Frontend JavaScript example:

const eventSource = new EventSource('/api/ai/stream?prompt=How to design a distributed system');
eventSource.onmessage = (e) => {
    console.log(e.data); // receive incremental chunks
};

3.2 Structured Output

Define a prompt template that forces JSON‑formatted results:

@Bean
public PromptTemplate userPromptTemplate() {
    return new PromptTemplate("""
        Please classify the following user feedback:
        {feedback}
        Return in JSON format:
        {
            "category": "bug|feature|compliment",
            "severity": 1-5
        }
        """);
}

public AnalysisResult analyzeFeedback(String feedback) {
    Prompt prompt = userPromptTemplate().create(Map.of("feedback", feedback));
    String json = chatClient.call(prompt).getResult().getOutput().getContent();
    return objectMapper.readValue(json, AnalysisResult.class);
}

4. Production‑Grade Best Practices

4.1 Security Hardening

Protect AI endpoints with Spring Security:

@Bean
SecurityFilterChain securityFilterChain(HttpSecurity http) throws Exception {
    http.authorizeHttpRequests(auth -> auth
            .requestMatchers("/api/ai/**").hasRole("AI_USER"))
        .oauth2ResourceServer(OAuth2ResourceServerConfigurer::jwt);
    return http.build();
}

4.2 Performance Tuning

Adjust client timeouts and connection pool size:

spring:
  ai:
    deepseek:
      client:
        connect-timeout: 5s
        read-timeout: 30s
        max-connections: 50

4.3 Monitoring and Alerts

Integrate Micrometer metrics with a common tag for the AI provider:

@Bean
MeterRegistryCustomizer<MeterRegistry> metricsCommonTags() {
    return registry -> registry.config()
        .commonTags("ai.provider", "deepseek");
}

5. Architectural Considerations: Where AI Fits

In a typical domain‑driven design, place the AI service between the application layer and the domain layer:

UI Layer
    ↓
Application Service Layer → AI Service Proxy (prompt engineering)
    ↓
Domain Model Layer
    ↓
Infrastructure Layer (SpringAI implementation)

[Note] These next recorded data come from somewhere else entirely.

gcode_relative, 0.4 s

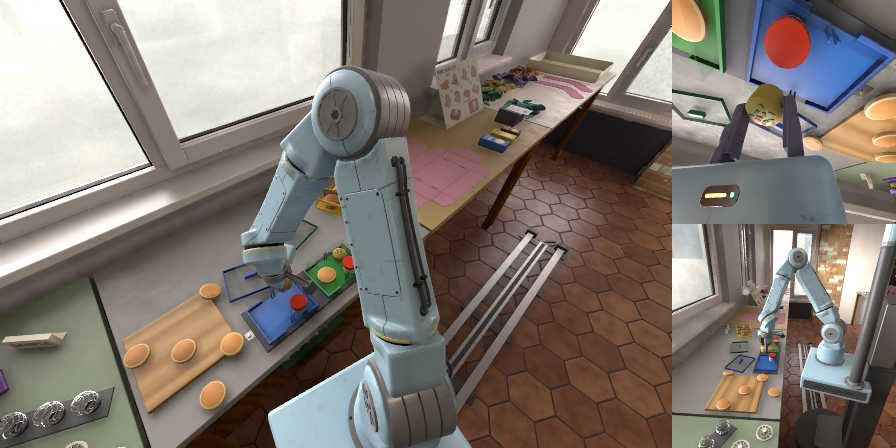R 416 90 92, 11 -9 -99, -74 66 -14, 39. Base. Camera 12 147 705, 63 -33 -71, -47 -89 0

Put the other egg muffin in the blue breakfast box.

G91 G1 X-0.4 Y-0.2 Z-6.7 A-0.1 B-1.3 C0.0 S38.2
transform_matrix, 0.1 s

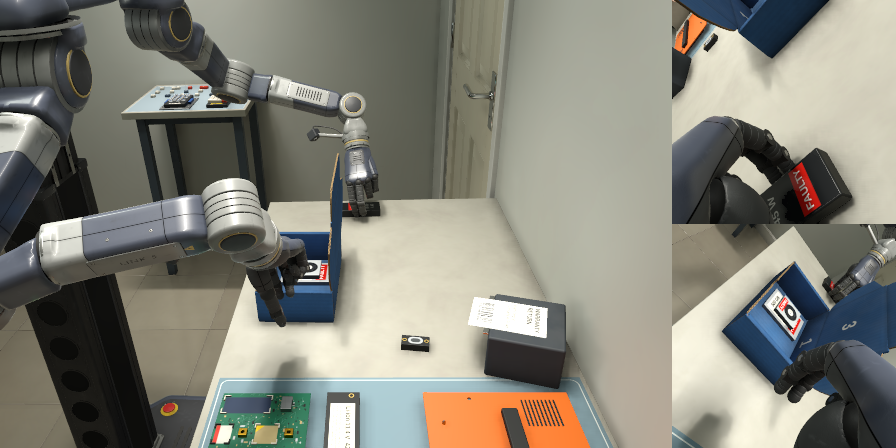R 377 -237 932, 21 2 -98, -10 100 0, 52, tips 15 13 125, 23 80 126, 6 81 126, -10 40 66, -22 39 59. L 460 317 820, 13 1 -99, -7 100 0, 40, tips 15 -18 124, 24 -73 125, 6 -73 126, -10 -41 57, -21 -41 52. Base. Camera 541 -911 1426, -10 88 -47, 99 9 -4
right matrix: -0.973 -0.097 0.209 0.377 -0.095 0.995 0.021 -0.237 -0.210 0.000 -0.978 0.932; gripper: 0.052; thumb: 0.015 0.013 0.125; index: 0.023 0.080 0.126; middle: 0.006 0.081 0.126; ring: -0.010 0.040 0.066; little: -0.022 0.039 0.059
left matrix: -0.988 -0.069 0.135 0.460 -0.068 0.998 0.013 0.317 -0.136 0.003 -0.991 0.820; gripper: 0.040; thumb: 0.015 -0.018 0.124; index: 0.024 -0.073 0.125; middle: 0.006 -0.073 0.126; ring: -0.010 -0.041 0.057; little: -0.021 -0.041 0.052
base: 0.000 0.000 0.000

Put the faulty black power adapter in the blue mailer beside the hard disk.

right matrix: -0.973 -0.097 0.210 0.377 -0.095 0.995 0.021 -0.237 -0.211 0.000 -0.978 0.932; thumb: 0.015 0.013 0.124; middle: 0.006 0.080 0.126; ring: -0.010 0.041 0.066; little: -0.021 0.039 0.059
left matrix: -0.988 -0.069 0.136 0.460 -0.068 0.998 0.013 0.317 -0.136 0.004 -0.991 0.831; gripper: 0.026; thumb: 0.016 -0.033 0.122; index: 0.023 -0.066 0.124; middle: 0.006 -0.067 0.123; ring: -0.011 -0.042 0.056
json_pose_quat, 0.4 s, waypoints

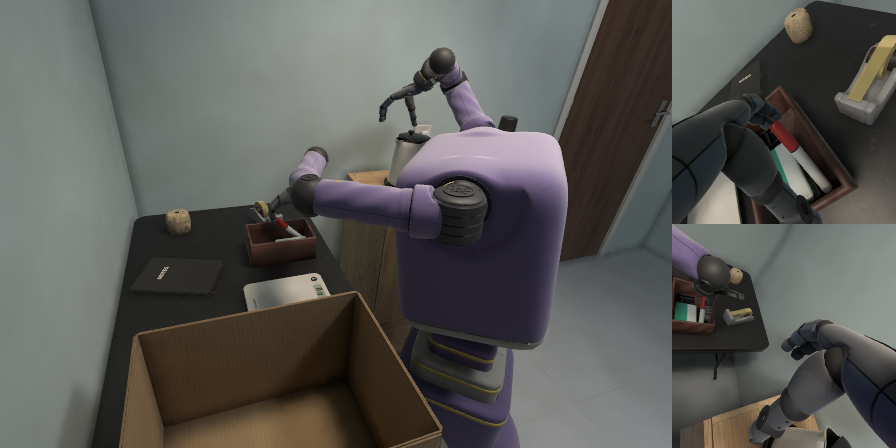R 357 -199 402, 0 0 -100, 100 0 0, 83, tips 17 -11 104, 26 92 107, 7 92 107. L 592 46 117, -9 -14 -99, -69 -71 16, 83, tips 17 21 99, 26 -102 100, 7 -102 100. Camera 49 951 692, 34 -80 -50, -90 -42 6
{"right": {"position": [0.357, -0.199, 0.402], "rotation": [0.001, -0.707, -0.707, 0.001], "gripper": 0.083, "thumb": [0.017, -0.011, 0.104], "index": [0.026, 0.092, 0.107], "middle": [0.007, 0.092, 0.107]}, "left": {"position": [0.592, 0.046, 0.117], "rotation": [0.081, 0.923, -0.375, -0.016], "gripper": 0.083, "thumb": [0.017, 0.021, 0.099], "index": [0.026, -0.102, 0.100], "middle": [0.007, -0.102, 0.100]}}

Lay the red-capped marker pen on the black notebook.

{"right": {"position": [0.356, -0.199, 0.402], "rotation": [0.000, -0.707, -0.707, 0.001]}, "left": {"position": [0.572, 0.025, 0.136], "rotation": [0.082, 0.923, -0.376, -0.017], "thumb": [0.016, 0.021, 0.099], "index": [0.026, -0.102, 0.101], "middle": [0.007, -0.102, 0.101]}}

This ensures the domain model remains independent of specific AI implementations, while the application service orchestrates AI context and the infrastructure handles technical details.

Conclusion

Integrating DeepSeek via SpringAI gives you powerful large‑model capabilities while adhering to sustainable architecture principles, such as encapsulating AI calls as domain services, adding audit logs for critical AI operations, and regularly evaluating model output for business consistency.